Prospect Capital (NASDAQ: PSEC) is primarily a lender. The majority of its assets are floating-rate loans. These loans pay a rate of interest based on LIBOR. The higher LIBOR rises, the more money Prospect Capital should earn in interest on its loan portfolio.
Prospect Capital's liabilities are also important to any discussion about interest rates. As of its most recent report, the vast majority of Prospect Capital's liabilities (89%) are fixed-rate. Its credit facility makes up virtually all of its floating-rate liabilities -- $317.7 million as of March 31.
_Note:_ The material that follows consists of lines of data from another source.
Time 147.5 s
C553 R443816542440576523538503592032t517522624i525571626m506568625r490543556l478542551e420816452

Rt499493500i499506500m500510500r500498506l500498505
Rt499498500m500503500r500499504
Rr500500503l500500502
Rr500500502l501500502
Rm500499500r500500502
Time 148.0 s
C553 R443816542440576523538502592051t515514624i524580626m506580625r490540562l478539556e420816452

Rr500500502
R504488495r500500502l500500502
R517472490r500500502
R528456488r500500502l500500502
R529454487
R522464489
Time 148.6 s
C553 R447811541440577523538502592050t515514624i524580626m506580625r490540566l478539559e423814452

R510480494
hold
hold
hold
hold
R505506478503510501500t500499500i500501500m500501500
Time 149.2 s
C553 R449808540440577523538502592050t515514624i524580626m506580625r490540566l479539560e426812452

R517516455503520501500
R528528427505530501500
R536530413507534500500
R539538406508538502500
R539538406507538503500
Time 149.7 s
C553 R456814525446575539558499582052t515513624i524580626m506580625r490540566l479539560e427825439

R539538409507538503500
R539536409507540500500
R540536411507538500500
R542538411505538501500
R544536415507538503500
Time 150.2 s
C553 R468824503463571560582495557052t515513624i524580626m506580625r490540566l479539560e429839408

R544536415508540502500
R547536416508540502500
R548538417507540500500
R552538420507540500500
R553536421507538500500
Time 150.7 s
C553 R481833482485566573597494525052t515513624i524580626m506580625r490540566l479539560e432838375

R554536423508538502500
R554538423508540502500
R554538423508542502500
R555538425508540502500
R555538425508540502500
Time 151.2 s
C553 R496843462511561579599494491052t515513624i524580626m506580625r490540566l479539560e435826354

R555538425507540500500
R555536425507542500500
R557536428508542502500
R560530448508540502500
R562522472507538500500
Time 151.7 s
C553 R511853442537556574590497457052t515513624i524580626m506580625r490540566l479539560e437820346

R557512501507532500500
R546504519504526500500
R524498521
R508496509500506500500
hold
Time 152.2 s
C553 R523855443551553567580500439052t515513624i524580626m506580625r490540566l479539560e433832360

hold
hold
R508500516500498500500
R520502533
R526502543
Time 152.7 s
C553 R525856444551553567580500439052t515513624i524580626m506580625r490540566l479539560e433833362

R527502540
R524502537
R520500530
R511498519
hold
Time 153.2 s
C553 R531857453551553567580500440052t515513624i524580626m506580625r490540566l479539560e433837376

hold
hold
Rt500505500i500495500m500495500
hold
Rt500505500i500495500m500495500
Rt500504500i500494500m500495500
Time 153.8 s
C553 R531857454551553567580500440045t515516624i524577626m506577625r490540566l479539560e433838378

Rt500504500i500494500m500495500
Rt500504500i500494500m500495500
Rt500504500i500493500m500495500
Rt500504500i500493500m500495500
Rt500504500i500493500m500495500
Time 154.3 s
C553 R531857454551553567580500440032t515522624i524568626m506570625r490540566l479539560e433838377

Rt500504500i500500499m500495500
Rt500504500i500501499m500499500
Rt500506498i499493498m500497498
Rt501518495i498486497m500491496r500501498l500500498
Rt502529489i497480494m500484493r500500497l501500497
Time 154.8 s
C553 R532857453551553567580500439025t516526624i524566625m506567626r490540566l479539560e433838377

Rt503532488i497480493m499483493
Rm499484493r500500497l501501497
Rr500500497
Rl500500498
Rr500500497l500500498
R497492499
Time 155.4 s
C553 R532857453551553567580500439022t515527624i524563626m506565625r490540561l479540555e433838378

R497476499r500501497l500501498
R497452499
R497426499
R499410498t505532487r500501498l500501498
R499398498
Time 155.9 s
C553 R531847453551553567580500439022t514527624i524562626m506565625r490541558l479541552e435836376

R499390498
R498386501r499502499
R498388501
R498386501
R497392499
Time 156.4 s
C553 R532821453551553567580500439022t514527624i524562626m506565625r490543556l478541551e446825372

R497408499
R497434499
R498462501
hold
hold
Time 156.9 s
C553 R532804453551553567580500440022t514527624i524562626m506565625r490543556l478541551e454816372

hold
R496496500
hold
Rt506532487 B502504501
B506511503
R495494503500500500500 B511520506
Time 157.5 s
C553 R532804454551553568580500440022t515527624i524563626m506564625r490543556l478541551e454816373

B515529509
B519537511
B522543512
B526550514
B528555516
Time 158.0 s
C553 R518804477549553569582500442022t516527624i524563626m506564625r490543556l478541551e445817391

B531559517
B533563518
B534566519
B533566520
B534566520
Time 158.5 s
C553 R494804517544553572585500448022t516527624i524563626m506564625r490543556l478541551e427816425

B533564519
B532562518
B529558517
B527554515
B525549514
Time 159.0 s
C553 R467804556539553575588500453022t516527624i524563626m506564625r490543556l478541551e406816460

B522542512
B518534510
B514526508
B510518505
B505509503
Some investors believe that rising rates are inherently good for Prospect Capital, but in fact, a small increase in rates would have a negative impact on its earnings power. The company needs a substantial increase in rates to see a boost in its earnings.
A look at floors
When Prospect Capital makes a floating-rate loan, it generally structures the loan with a LIBOR floor.
A loan might pay LIBOR plus 8%, with a LIBOR floor of 3%. In this case, when LIBOR is below 3%, the loan will yield 11% (8% plus the floor rate of 3%). If LIBOR were 4%, then the loan would yield 12% (8% plus LIBOR of 4%).
Rising interest rates drive interest income higher only when LIBOR exceeds the floor written into the loan.
I looked at every single loan in Prospect Capital's book to find its floor rate. The chart below shows the distribution of its LIBOR floors in its floating-rate loans.
Most of its floating-rate investments (more than 99% by fair value) have a floor greater than 1%. Thus LIBOR, as measured by one- and three-month LIBOR, will need to rise above 1% for rising rates to have any meaningful impact on Prospect Capital's profitability.
Currently, one- and three-month LIBOR sit at 0.19% and 0.28%, respectively.
Prospect Capital's credit facility has no LIBOR floor. If rates rise, Prospect Capital could pay more in interest than it earns in incremental interest on its floating-rate loan portfolio. Based on my research, I believe the breakeven point is around 1.2%. At that level, the additional interest it pays on its credit facility would be offset by additional interest earned on its loan portfolio.
The hidden variable
So far, I've looked only at Prospect Capital's floating-rate loans, which make up the majority of its balance sheet.
Prospect Capital's collateralized loan obligation equity also has exposure to rising rates. CLOs use floating-rate liabilities to fund investments in floating-rate loans. But like Prospect Capital's on balance sheet investments, CLO liabilities generally do not have floors, though their assets do. Thus it would be reasonable to suspect that, in the short term, small increases in rates would have negatively affect the earnings power and value of Prospect Capital's CLO investments. How much of an impact they would have is virtually impossible to know.
Given that CLOs make up roughly 16% of Prospect Capitals investments, and floating-rate loans making up another 67% of its investments at fair value, a full 83% of its investments could be adversely affected by a small increase in short-term rates.
If 2015 turns out to be the year of the first rate increase, the company's profitability may drop modestly as a result. Based on my research, I believe that only when LIBOR surpasses 1% will Prospect begin to enjoy an offsetting increase in its returns on its loans. Depending on your view of interest rates, an environment in which LIBOR rests above 1% could be far down the road.